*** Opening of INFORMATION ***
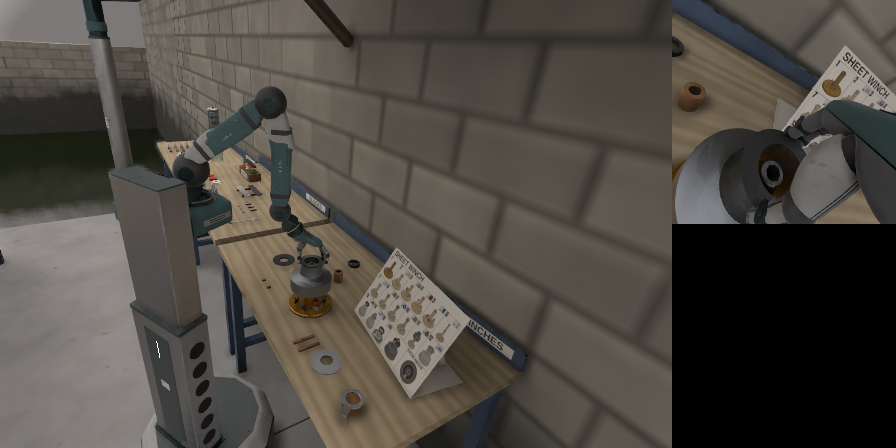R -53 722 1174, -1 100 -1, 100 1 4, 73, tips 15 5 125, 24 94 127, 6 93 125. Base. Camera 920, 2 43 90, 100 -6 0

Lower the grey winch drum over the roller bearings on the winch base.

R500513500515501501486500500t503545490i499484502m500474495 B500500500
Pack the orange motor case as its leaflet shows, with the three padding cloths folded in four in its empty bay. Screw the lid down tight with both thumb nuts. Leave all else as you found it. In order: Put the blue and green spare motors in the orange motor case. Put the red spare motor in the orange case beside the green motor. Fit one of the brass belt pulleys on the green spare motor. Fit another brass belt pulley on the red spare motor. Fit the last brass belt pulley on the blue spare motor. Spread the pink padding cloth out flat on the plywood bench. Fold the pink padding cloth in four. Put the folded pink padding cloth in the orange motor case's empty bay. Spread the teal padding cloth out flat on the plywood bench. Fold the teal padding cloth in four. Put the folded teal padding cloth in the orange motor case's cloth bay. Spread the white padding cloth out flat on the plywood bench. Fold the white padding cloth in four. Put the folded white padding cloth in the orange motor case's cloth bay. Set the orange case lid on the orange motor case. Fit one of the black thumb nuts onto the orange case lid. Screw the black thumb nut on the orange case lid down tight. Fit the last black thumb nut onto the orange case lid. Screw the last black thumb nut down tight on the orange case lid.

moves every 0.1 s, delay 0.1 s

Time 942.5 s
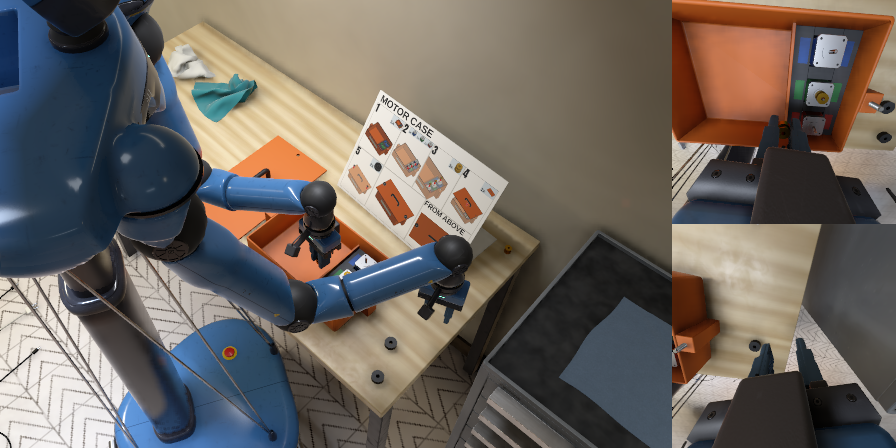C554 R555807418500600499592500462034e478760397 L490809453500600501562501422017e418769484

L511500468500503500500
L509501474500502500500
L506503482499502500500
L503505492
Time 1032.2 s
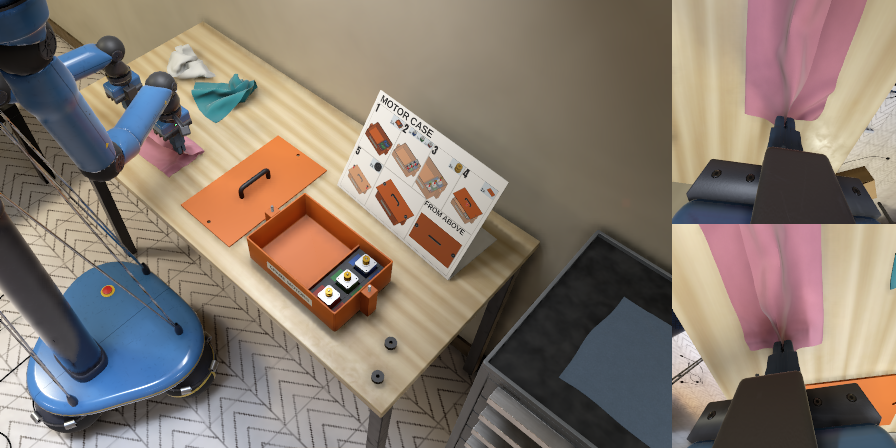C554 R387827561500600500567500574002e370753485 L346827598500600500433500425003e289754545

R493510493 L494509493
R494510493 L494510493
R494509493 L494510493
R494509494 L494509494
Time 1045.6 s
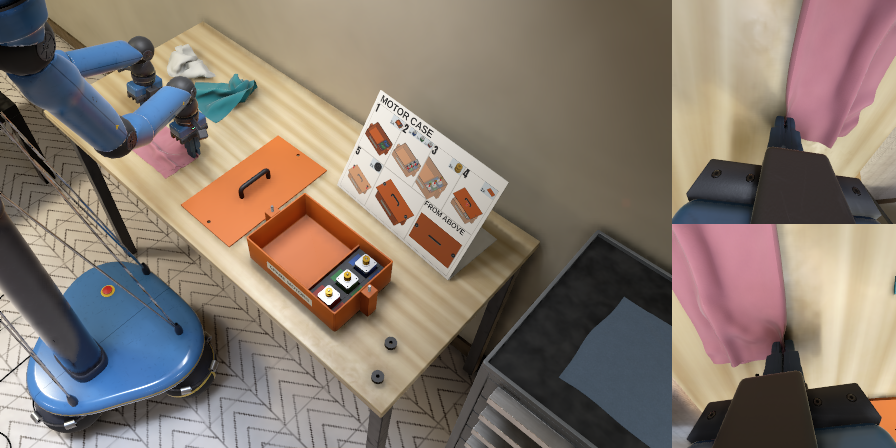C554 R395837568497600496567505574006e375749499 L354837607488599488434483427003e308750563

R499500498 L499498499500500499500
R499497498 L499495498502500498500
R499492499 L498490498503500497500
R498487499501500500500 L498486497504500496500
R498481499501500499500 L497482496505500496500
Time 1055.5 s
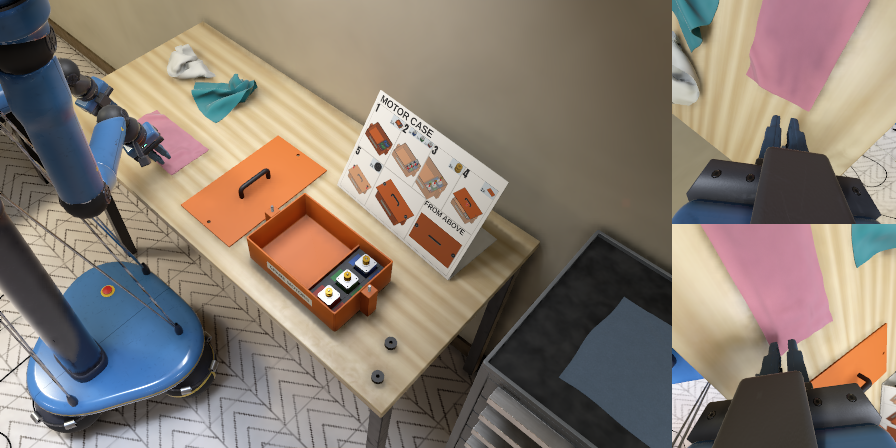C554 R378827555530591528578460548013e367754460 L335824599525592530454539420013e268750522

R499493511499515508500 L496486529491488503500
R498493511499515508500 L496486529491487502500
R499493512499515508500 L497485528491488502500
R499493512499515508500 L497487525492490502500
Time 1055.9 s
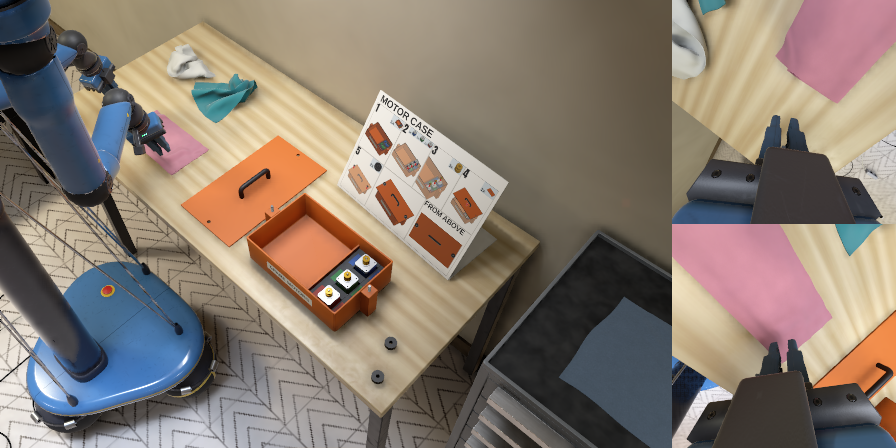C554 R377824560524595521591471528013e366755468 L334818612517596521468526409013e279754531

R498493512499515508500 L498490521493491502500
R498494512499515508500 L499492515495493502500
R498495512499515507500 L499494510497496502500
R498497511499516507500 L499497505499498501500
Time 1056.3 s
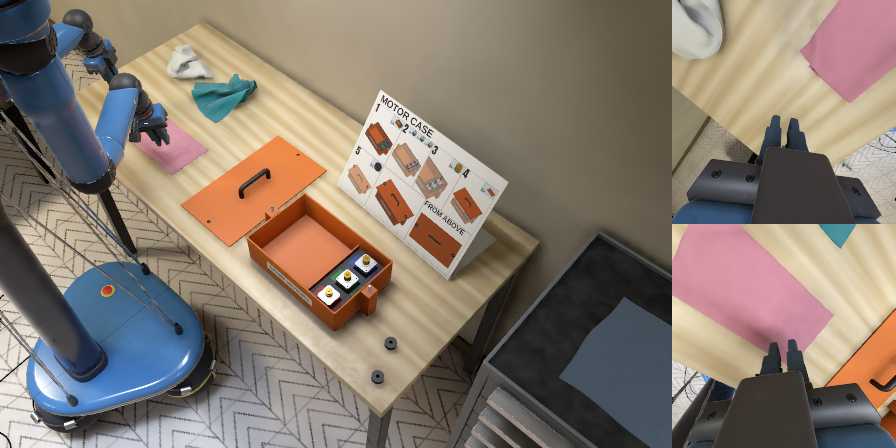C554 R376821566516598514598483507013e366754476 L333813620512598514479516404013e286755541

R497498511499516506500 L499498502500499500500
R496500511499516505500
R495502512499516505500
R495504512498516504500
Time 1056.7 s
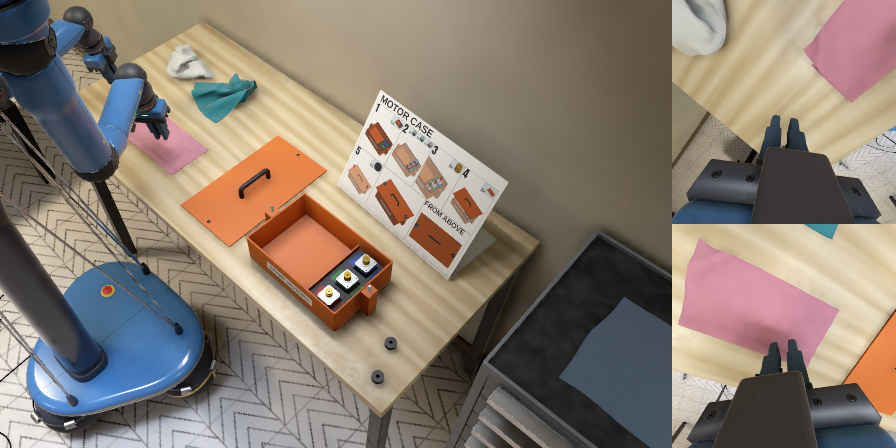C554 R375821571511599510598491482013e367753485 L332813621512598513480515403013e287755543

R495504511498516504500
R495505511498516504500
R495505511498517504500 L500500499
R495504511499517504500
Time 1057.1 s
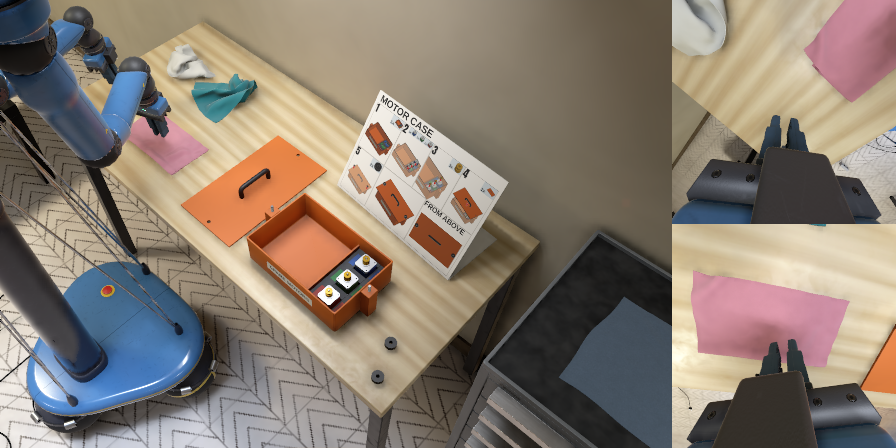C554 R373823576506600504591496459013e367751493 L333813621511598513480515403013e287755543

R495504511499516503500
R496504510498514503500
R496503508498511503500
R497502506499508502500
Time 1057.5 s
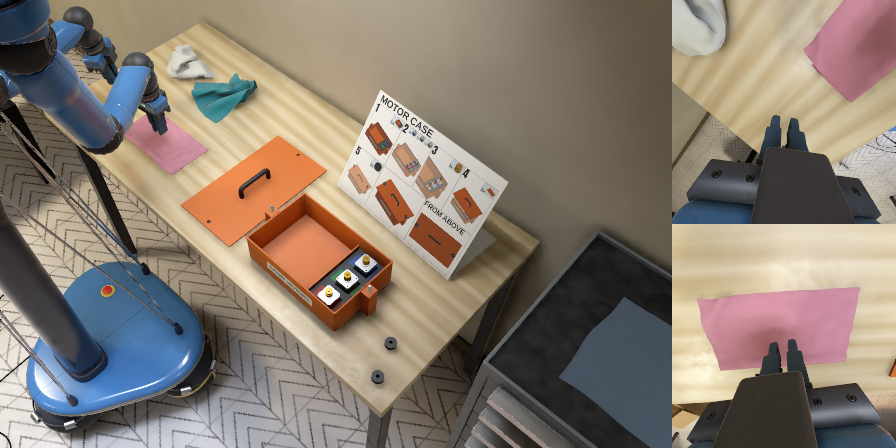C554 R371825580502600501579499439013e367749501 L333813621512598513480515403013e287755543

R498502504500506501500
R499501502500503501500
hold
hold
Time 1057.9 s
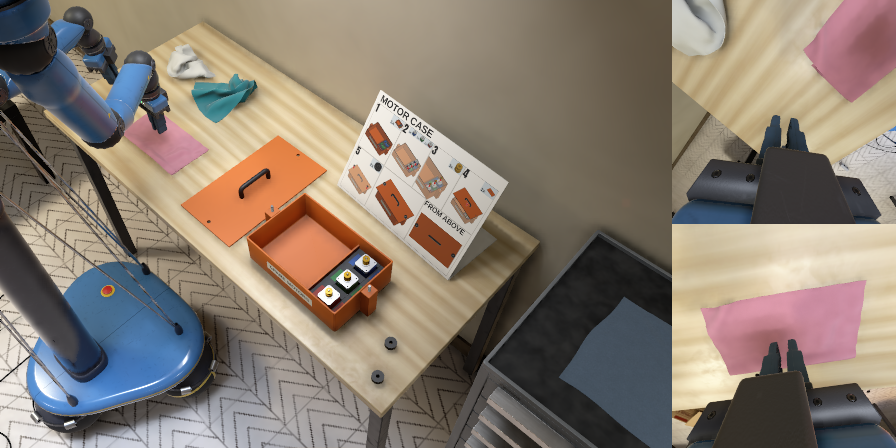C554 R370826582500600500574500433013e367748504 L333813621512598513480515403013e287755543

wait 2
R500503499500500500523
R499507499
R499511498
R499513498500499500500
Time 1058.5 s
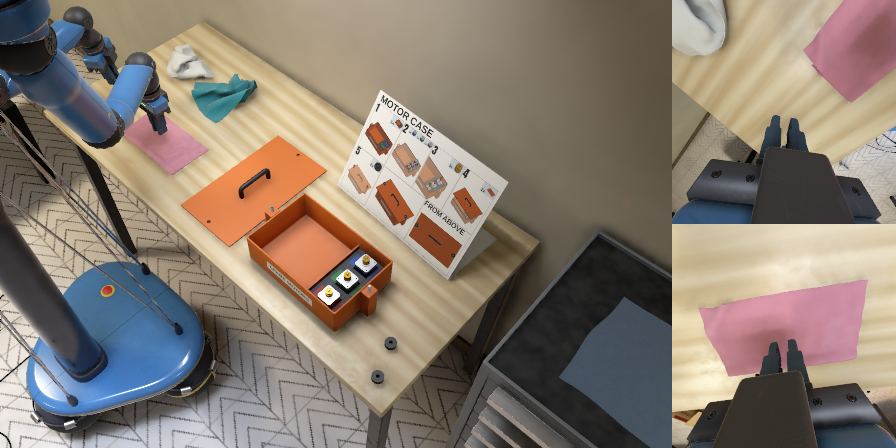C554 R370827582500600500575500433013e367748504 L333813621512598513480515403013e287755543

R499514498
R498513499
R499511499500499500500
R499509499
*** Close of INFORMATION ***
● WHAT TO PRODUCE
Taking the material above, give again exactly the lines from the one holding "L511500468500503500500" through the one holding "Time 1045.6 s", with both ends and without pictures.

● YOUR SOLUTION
L511500468500503500500
L509501474500502500500
L506503482499502500500
L503505492
Time 1032.2 s
C554 R387827561500600500567500574002e370753485 L346827598500600500433500425003e289754545

R493510493 L494509493
R494510493 L494510493
R494509493 L494510493
R494509494 L494509494
Time 1045.6 s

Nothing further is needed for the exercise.